Application: If φ is assumed on line m, and upon making that assumption, you infer ⌜ψ & ~ψ⌝ on line n within the sub-proof opened on line m, then you may discharge the assumption on line m, close the sub-proof from lines m-n, and infer ⌜~φ⌝ by citing ⌜~I, m-n⌝.

Justification: If we assume that φ is true and upon making that assumption we can infer a sentence ψ and its negation ⌜~ψ⌝, then we know that our assumption φ cannot be true since it is not possible for both a sentence and its negation to be true at the same time. Thus, we know that ⌜~φ⌝ is true.

Natural Language Example: Suppose that we assume that “there is a largest positive integer” is true. Let’s call this largest positive integer “k”. If it is true that k is the largest positive integer, then we know that “there is a positive integer larger than k” is false. However, there is a positive integer larger than k, namely, k+1. Since this is the case, then we also know that “there is a positive integer larger than k” is true. Given that upon making the assumption that “there is a largest positive integer” is true, we are able to infer that “there is some positive integer larger than k” is true and we are able to infer that “there is some positive integer larger than k” is false, then we know that “there is a largest positive integer” must be false since if it were true, it would lead to a contradiction.

~E - Negation Elimination

Application: If ⌜~φ⌝ is assumed on line m, and upon making that assumption, you infer ⌜ψ & ~ψ⌝ on line n within the sub-proof opened on line m, then you may discharge the assumption on line m, close the sub-proof from lines m-n, and infer φ by citing ⌜~E, m-n⌝.

Justification: If we assume that ⌜~φ⌝ is true and upon making that assumption we can infer a sentence ψ and its negation ⌜~ψ⌝, then we know that our assumption ⌜~φ⌝ cannot be true since it is not possible for both a sentence and its negation to be true at the same time. Thus, we know that φ is true.

Natural Language Example: Suppose that we assume that “it is not the case that either Jordan is married or Jordan is not married” is true. Since this is true, then “either Jordan is married or Jordan is not married” is false. But, “either Jordan is married or Jordan is not married” must be true since someone is either married or they aren’t—there aren’t any other options and everyone has to be one or the other.

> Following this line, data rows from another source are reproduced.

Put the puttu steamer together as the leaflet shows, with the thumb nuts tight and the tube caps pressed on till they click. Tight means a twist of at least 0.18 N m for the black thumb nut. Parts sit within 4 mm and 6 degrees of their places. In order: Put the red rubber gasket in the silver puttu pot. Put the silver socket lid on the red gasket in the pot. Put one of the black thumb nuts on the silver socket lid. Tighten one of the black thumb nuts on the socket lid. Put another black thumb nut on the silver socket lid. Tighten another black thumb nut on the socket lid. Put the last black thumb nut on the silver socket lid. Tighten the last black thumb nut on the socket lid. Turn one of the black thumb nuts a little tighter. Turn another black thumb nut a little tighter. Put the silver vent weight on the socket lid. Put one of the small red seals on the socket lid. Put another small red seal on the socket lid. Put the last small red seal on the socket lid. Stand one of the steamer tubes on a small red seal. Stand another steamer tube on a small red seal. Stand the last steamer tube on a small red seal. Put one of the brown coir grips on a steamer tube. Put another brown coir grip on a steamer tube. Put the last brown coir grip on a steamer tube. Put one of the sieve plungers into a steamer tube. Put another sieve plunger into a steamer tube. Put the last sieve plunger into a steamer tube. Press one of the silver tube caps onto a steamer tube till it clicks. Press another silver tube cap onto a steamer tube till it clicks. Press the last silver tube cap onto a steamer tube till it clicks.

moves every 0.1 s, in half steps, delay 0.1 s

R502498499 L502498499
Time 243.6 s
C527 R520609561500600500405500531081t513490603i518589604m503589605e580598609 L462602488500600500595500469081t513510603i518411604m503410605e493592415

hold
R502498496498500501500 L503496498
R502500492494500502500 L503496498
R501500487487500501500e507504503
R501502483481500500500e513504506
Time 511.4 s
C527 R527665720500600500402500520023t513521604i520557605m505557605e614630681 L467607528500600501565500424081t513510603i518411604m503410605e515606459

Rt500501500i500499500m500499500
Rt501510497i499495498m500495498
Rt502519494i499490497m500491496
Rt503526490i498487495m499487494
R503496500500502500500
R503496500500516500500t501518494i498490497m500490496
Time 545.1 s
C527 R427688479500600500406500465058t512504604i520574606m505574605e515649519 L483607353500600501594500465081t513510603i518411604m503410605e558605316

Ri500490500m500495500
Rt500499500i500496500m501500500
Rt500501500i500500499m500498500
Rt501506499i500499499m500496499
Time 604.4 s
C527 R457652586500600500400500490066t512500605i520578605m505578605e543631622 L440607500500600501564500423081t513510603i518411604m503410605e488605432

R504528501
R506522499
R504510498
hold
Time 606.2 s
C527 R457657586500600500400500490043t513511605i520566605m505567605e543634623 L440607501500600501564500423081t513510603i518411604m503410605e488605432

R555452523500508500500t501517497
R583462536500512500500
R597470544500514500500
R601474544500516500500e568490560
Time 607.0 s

Thus, upon making our assumption, we are able to establish that “either Jordan is married or Jordan is not married” is true (given the reasoning in the previous sentence) and that “either Jordan is married or Jordan is not married” is false (given our assumption). Thus, we know “it is not the case that either Jordan is married or Jordan is not married” must be false (i.e., that “either Jordan is married or Jordan is not married” must be true) since if “it is not the case that either Jordan is married or Jordan is not married” were true, it would lead to a contradiction.